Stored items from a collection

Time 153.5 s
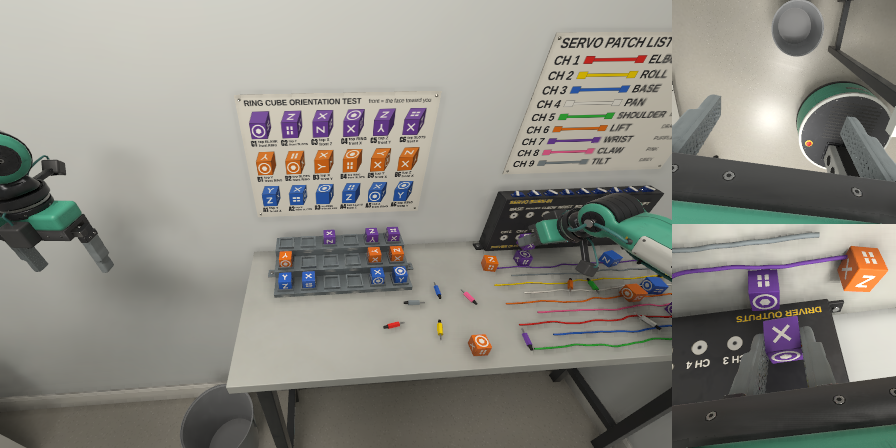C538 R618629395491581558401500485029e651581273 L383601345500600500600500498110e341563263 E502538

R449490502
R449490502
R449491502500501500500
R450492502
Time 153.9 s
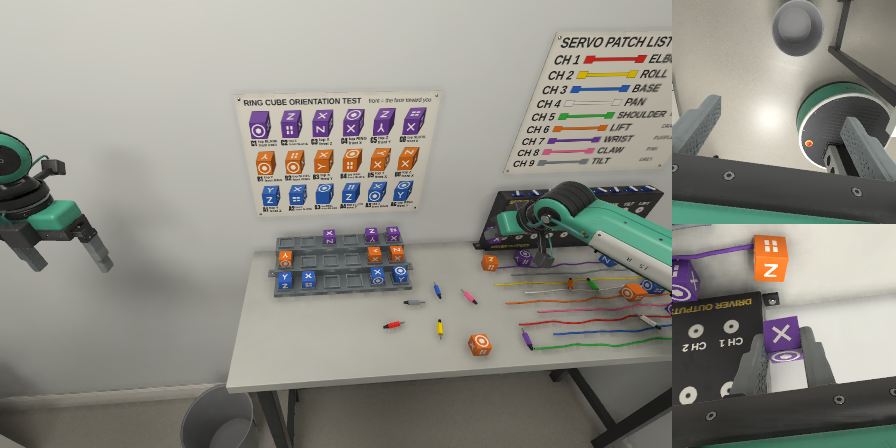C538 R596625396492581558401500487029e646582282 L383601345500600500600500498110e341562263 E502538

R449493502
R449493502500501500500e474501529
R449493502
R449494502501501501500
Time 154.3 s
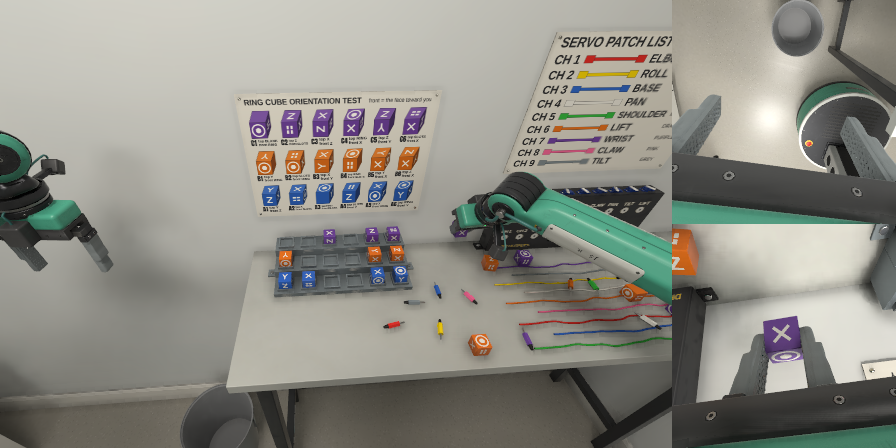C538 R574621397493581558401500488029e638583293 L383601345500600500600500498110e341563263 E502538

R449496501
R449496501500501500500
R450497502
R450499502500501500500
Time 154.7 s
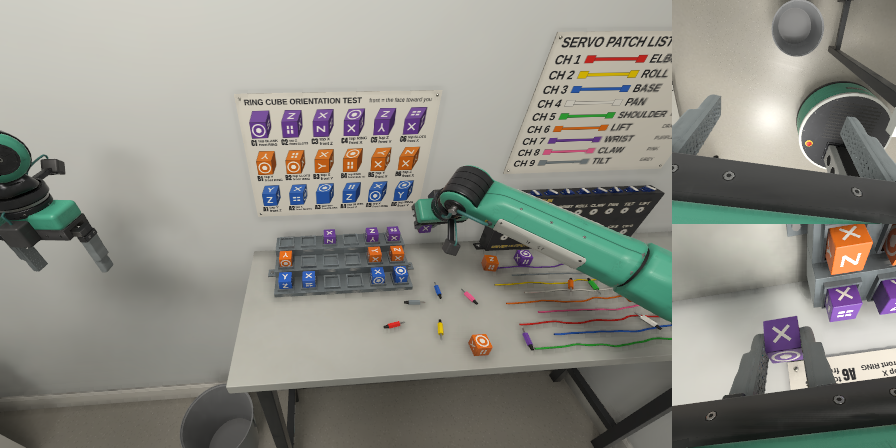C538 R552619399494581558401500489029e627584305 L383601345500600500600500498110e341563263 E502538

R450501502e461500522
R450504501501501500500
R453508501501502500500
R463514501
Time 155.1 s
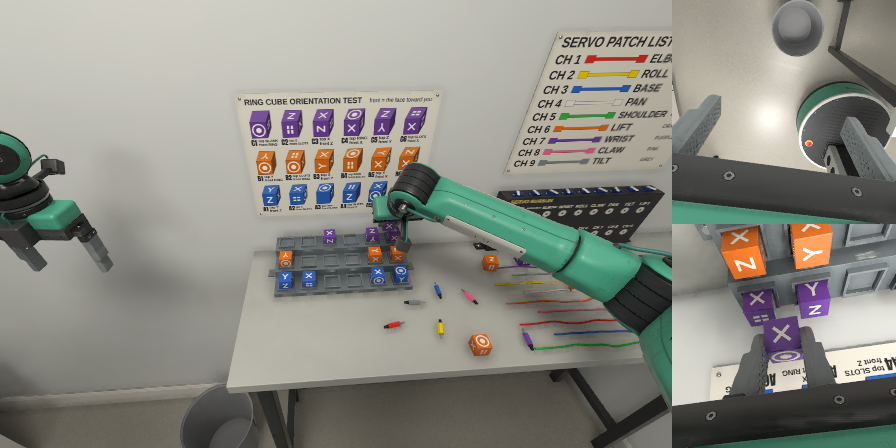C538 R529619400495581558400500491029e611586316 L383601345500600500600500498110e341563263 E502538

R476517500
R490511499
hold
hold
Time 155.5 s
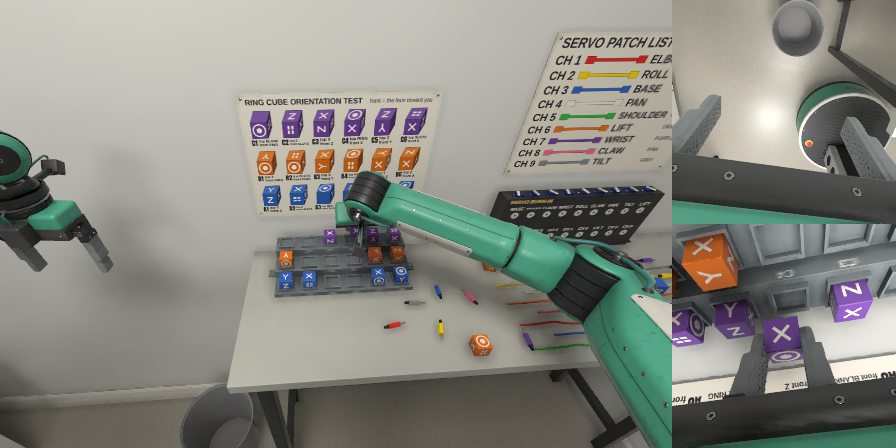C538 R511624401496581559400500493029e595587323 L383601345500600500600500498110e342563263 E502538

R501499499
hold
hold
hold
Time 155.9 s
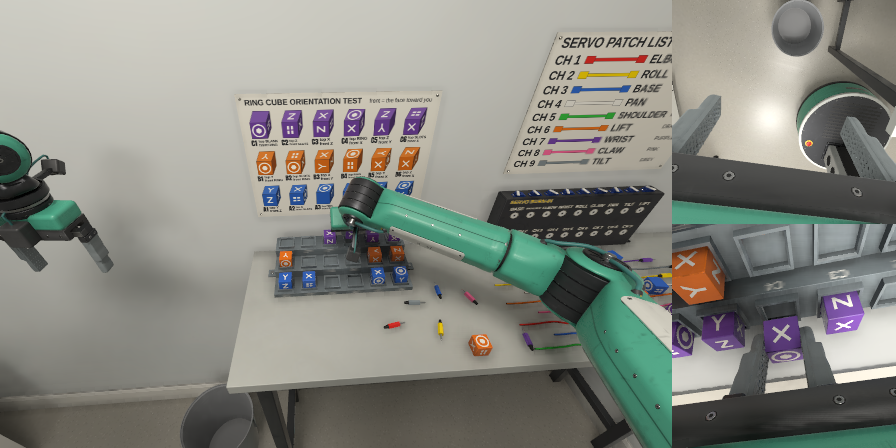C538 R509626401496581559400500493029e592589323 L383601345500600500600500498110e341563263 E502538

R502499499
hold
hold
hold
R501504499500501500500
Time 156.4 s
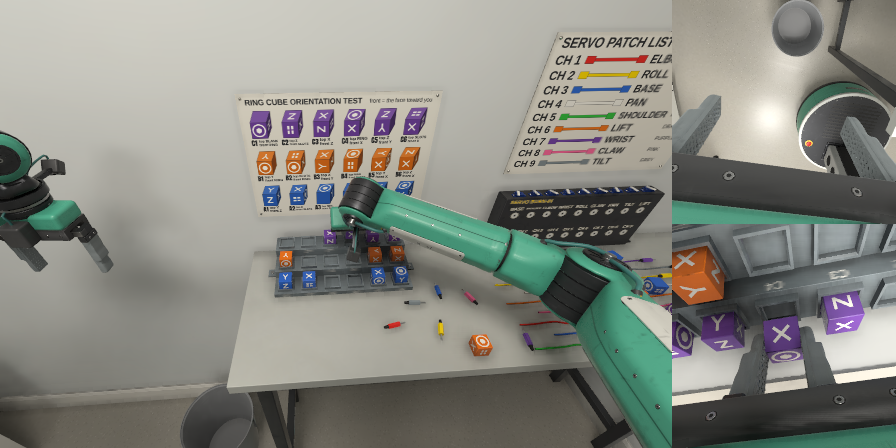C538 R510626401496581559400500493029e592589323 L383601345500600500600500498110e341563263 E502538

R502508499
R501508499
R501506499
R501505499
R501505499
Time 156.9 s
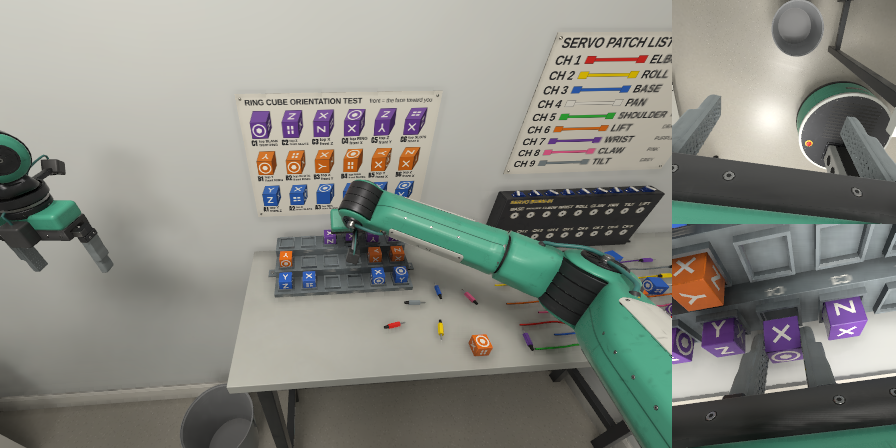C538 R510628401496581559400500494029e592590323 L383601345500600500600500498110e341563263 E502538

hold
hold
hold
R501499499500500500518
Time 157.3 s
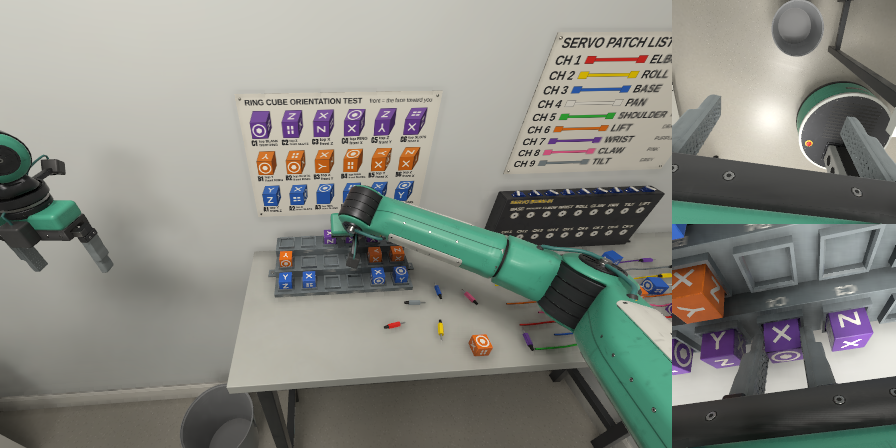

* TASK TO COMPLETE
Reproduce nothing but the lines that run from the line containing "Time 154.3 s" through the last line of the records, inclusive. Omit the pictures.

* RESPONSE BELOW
Time 154.3 s
C538 R574621397493581558401500488029e638583293 L383601345500600500600500498110e341563263 E502538

R449496501
R449496501500501500500
R450497502
R450499502500501500500
Time 154.7 s
C538 R552619399494581558401500489029e627584305 L383601345500600500600500498110e341563263 E502538

R450501502e461500522
R450504501501501500500
R453508501501502500500
R463514501
Time 155.1 s
C538 R529619400495581558400500491029e611586316 L383601345500600500600500498110e341563263 E502538

R476517500
R490511499
hold
hold
Time 155.5 s
C538 R511624401496581559400500493029e595587323 L383601345500600500600500498110e342563263 E502538

R501499499
hold
hold
hold
Time 155.9 s
C538 R509626401496581559400500493029e592589323 L383601345500600500600500498110e341563263 E502538

R502499499
hold
hold
hold
R501504499500501500500
Time 156.4 s
C538 R510626401496581559400500493029e592589323 L383601345500600500600500498110e341563263 E502538

R502508499
R501508499
R501506499
R501505499
R501505499
Time 156.9 s
C538 R510628401496581559400500494029e592590323 L383601345500600500600500498110e341563263 E502538

hold
hold
hold
R501499499500500500518
Time 157.3 s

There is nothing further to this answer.